According to research with animals and humans, remyelination can only be mediated by mature oligos not lost to disease, and newly developed oligos from precursor cells (such as stem cells). Large numbers of oligo precursor cells are present in chronic MS lesions, but for some reason, they become inactive.
Transplanting oligos or their progenitors into the CNS has yielded excellent results in rodent and dog studies. A trial with MS patients is now underway to see if transplanting myelin-producing cells from the peripheral nervous system (PNS) will benefit individuals with MS. Myelin-producing cells from the PNS are called "Schwann cells."
In the first of five individuals expected to undergo the procedure in this trial, Schwann cells were removed from a woman's ankle and transplanted into her brain. MRI was used to guide the doctor, who used a needle to inject these cells directly into a previously identified MS lesion.
Growth factors are peptides which are secreted locally and assist with the development of different cells and tissues. Growth factors are thought to affect oligos and may have the ability to promote remyelination. The four types of growth factors are:
Insulin-like growth factor (IGF-I) – promotes remyelination and reduces disease activity in animal studies. Pilot trials with individuals with MS are currently being conducted.
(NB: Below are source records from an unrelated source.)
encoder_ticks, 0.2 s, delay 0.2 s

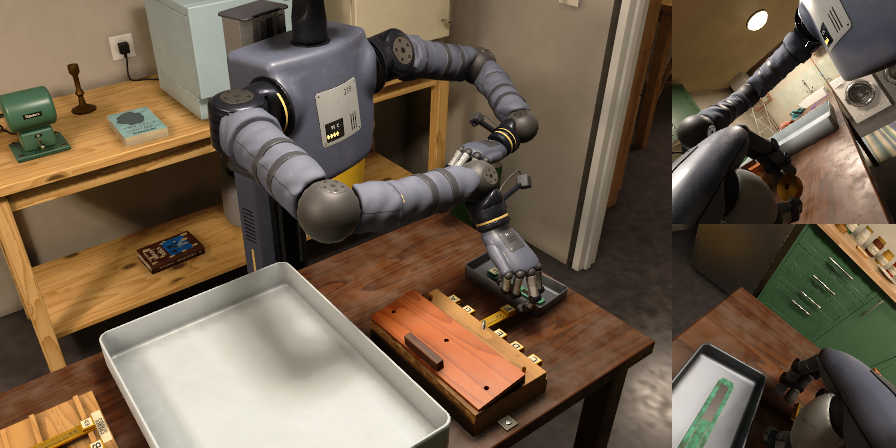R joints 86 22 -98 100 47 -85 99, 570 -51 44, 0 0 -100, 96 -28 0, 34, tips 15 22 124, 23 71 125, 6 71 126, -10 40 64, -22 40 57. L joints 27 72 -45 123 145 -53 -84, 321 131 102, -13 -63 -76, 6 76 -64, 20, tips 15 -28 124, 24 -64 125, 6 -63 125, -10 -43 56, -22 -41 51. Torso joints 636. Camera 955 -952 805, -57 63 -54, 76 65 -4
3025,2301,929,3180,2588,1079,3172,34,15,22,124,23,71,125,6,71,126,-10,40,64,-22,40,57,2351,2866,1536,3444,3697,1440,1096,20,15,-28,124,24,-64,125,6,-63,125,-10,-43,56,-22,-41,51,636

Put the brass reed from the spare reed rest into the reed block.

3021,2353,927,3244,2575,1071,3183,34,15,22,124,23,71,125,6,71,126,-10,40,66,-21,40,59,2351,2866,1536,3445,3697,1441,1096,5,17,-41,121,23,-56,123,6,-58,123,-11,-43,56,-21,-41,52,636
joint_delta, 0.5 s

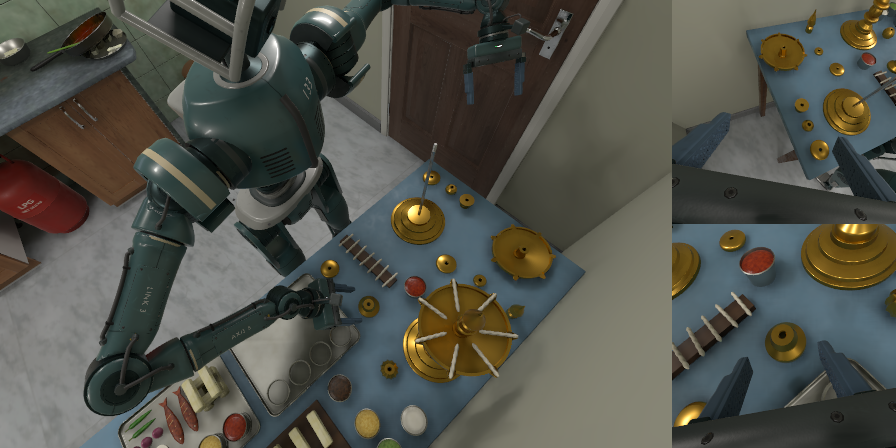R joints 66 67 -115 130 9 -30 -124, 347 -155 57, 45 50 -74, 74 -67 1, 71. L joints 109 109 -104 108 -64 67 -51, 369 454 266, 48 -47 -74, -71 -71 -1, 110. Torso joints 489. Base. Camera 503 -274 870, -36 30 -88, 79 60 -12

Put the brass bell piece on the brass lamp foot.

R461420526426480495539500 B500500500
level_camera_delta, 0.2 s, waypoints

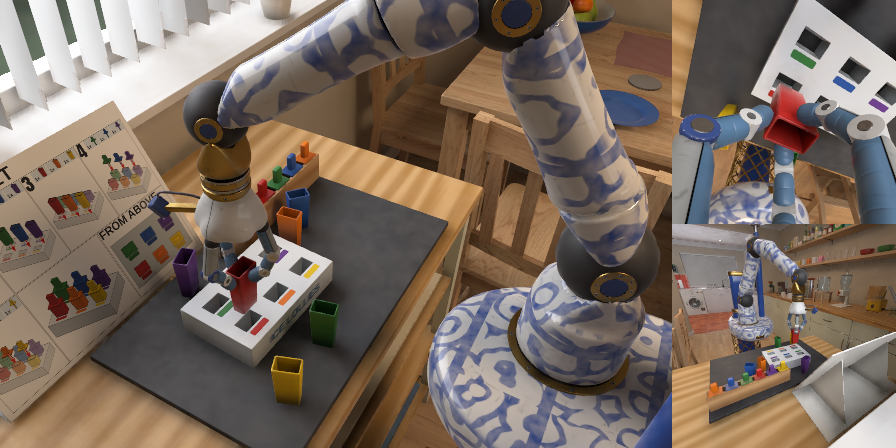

Nerve growth factor (NGF) – increases in the CSF with relapses and decreases when the flare-up subsides. Increased levels are also found in animals with EAE.
Fibroblast growth factor (FGF-II) – causes several positive changes when exposed to older oligos.
Ciliary neurotrophic factor (CNF) – appears to protect cultured oligos from some factors causing apoptosis, but does not protect them from CD4+ T-cells.
Fibroblast growth factor-II (FGF-II) gene therapy has shown positive effects in mice, including production of FGF-II in the CNS, a significant decrease in the number of T-cells and macrophages, and a significant increase in the number of myelin-producing cells. These results indicate that such therapy may provide a new option for treating MS in the future.